FAR AWAY BUT STRANGELY FAMILIAR EXHIBITION TOUR – UPSTAIRS!
Dina Gadia. Paintings
The Philippines has long had a thriving culture of comics and comic books. The title for the We All End with Lines of Aging Cliché II, came from a comic book. her paintings work, as do adverts, by combining text and images: originally, she studied advertising not Fine Art. The images of trees in her two recent paintings were developed from a poster of fruit trees that she remembers from her school days. Sides, Bends and Angles is of an acacia tree, Stem, Swash and Lobe Lines of a chico tree in the centre and a tamarind to the side. The larger painting grew out of remembering a story that she was told when young, that her grandfather had been stabbed to death when he was peeing on a tree, a man looking for an enemy had mistaken him for that enemy and attacked from behind.
DINA GADIA. All States, No States.
Dina Gadia was amused by how at events the national flag is brought out whilst the anthem is sung and then put back behind the stage, like a sweeping brush or mop. She wanted to make flags or banners that were enigmatic, representing not nation or faction
Nona Garcia. Portraits
Earlier in her career Nona Garcia often made portraits, but from behind. She has returned to this concept to make portraits of all the artists who have been important to her. This group is the first instalment of that project. They include, as well as artists in this exhibition, MM Yu the photographer who she has sometimes collaborated with, and three older artists Roberto Chabet, (1937-2013), the conceptual artist who taught her, the film-maker Kidlat Tahimik (b.1942) and Alfredo Aquilizan, (b. 1962) who taught Garcia drawing in high school.

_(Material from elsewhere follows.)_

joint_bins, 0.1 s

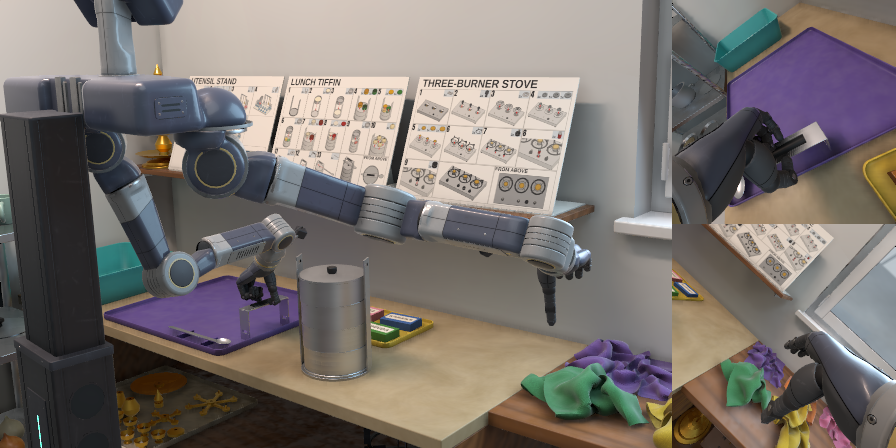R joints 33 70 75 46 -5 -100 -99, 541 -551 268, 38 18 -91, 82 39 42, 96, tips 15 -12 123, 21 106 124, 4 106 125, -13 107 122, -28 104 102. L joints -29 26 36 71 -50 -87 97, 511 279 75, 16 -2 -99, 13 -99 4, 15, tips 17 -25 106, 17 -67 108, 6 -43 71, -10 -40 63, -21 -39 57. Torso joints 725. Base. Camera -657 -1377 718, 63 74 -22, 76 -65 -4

Leslie de Chavez. Pinalapak: After Prometheus Unbound
This poem accompanies the installation Pinalapak: After Prometheus Unbound
Prometheus Unbound,
I shall never exchange my fetters for slavish servility. ’Tis better to be chained to the rock than be bound to the service of Zeus. –Aeschylus, Prometheus Bound
Mars shall glow tonight,
Artemis is out of sight.
Rust in the twilight sky
Colors a bloodshot eye,
Or shall I say that dust
Sunders the sleep of the just?
Hold fast to the gift of fire!
I am rage! I am wrath! I am ire!
The vulture sits on my rock,
Licks at the chains that mock
Emancipation’s breath,
Reeks of death, death, death.
Death shall not unclench me.
I am earth, wind, and sea!
Kisses bestow on the brave
That defy the damp of the grave
And strike the chill hand of
Death with the flaming sword of love.
Orion stirs. The vulture
Retreats from the hard, pure
Thrust of the spark that burns,
Unbounds, departs, returns
To pluck out of death’s fist
A god who dared to resist.
Ruben Cuevas
Some context: In fact the poem was written by Pete Lacaba in 1973 a year after Ferdinand Marcos had declared martial law and closed down all but the most subservient press. Lacaba sent it to the government approved magazine Focus who thinking it was praising the Marcos government published it. Only then was it pointed out that the poem had an acrostic: the first letters of each line spelt out a popular chant used in protests against Marcos: “MARCOS, HITLER, DIKTADOR, TUTA”. Tuta means “puppy”, “doormat” or “slave” in Tagalog, and refers to how Marco related to his backers, the USA. The next year Lacaba was arrested and tortured by the Philippine Constabulary. When he emerged from prison two years later it was to discover his brother Eman had been shot with other protesters and buried in a shallow grave.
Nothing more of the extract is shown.